Hello, i really like to read your tutorial, you take your time to explain things so even a newbie like me could make it so thanks for that lol. How you ever tried to use openvpn like a server in the cloud ? i see aws got instances set for that. I was thinking about running one and connect as client several edgerouter from different location on it for remote access each of them separately from time to time.

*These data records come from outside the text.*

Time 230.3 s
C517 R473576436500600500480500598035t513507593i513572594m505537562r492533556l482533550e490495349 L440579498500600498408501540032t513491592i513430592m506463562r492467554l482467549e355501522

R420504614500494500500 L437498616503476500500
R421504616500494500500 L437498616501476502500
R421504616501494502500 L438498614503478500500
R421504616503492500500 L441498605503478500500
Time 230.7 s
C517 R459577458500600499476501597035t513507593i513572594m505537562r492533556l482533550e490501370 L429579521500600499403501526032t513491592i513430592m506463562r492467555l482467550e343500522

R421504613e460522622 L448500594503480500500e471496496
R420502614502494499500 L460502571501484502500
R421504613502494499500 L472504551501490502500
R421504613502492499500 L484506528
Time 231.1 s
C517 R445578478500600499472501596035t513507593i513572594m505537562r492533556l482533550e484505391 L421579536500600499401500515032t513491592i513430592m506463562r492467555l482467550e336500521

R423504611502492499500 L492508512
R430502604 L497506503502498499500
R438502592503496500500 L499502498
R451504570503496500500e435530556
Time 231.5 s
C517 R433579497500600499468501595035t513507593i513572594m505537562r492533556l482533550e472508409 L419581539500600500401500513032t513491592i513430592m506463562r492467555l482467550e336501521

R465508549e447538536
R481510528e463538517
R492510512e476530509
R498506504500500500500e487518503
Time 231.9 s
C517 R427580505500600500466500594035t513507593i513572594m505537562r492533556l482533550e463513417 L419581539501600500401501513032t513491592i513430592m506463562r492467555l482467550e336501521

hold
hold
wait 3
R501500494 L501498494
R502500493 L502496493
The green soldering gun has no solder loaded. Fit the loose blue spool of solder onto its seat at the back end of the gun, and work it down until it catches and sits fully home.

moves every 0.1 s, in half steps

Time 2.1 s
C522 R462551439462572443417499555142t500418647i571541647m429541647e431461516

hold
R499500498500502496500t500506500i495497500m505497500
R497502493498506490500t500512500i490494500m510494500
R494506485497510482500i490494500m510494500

What will be the best configuration on both part ? I keep looking around but don’t see no tutorial on this case ! thanks for your thoughts

Logan

2016/10/09 at 9:50 pm | Reply

Yes, you’re looking for an OpenVPN client (I only setup a server). You’ll want a guide like this.

Ryan

2016/11/25 at 11:18 pm | Reply

Hi,

after I run this line:
openssl dhparam -out /config/auth/dh2048.pem -2 2048

It took 3-4 Hours instead of 5-10mins, is this normal?

I didn’t want to proceed just incase

Logan

2016/11/26 at 1:10 pm | Reply

As long as it finishes, you should be ok.

It’s possible that your router was too busy (no CPU time for generating entropy), or not busy enough (no entropy present for DH parameters).